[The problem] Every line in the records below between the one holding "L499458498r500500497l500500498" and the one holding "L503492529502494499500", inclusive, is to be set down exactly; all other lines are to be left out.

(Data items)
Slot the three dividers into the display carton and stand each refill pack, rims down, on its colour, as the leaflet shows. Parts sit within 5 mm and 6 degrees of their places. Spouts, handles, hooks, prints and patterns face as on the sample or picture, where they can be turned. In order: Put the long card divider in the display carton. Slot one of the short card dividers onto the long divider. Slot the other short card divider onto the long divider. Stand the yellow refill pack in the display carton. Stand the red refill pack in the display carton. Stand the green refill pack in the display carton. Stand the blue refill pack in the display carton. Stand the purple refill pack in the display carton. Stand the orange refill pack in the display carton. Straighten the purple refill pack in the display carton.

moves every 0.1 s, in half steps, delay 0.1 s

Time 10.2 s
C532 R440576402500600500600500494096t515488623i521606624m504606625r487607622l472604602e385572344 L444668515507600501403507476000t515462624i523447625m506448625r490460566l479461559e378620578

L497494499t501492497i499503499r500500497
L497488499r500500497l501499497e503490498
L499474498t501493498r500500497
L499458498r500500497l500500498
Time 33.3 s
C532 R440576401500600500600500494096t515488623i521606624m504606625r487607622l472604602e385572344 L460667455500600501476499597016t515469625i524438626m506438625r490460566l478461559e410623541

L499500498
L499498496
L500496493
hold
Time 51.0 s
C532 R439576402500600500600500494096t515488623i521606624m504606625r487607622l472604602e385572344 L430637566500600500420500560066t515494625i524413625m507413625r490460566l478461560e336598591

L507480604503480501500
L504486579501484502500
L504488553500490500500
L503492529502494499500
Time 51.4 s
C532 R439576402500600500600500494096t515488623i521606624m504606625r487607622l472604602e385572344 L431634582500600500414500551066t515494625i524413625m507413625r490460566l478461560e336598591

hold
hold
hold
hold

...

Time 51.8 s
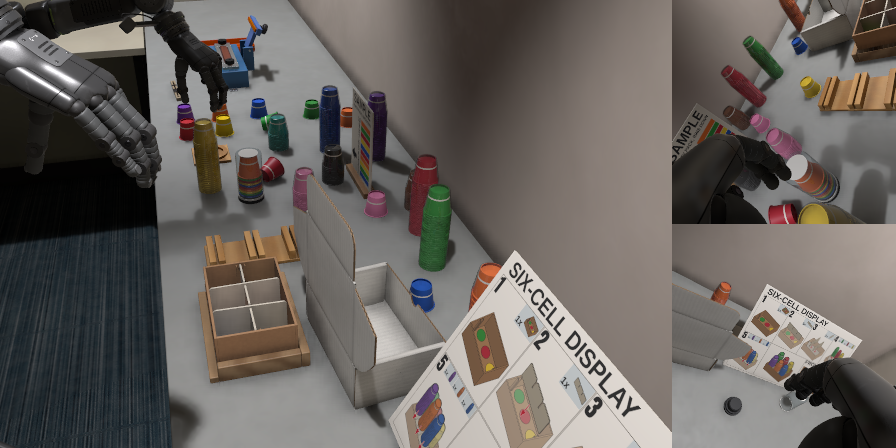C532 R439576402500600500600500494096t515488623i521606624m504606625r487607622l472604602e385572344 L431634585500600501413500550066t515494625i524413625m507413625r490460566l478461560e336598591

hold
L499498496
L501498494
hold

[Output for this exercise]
L499458498r500500497l500500498
Time 33.3 s
C532 R440576401500600500600500494096t515488623i521606624m504606625r487607622l472604602e385572344 L460667455500600501476499597016t515469625i524438626m506438625r490460566l478461559e410623541

L499500498
L499498496
L500496493
hold
Time 51.0 s
C532 R439576402500600500600500494096t515488623i521606624m504606625r487607622l472604602e385572344 L430637566500600500420500560066t515494625i524413625m507413625r490460566l478461560e336598591

L507480604503480501500
L504486579501484502500
L504488553500490500500
L503492529502494499500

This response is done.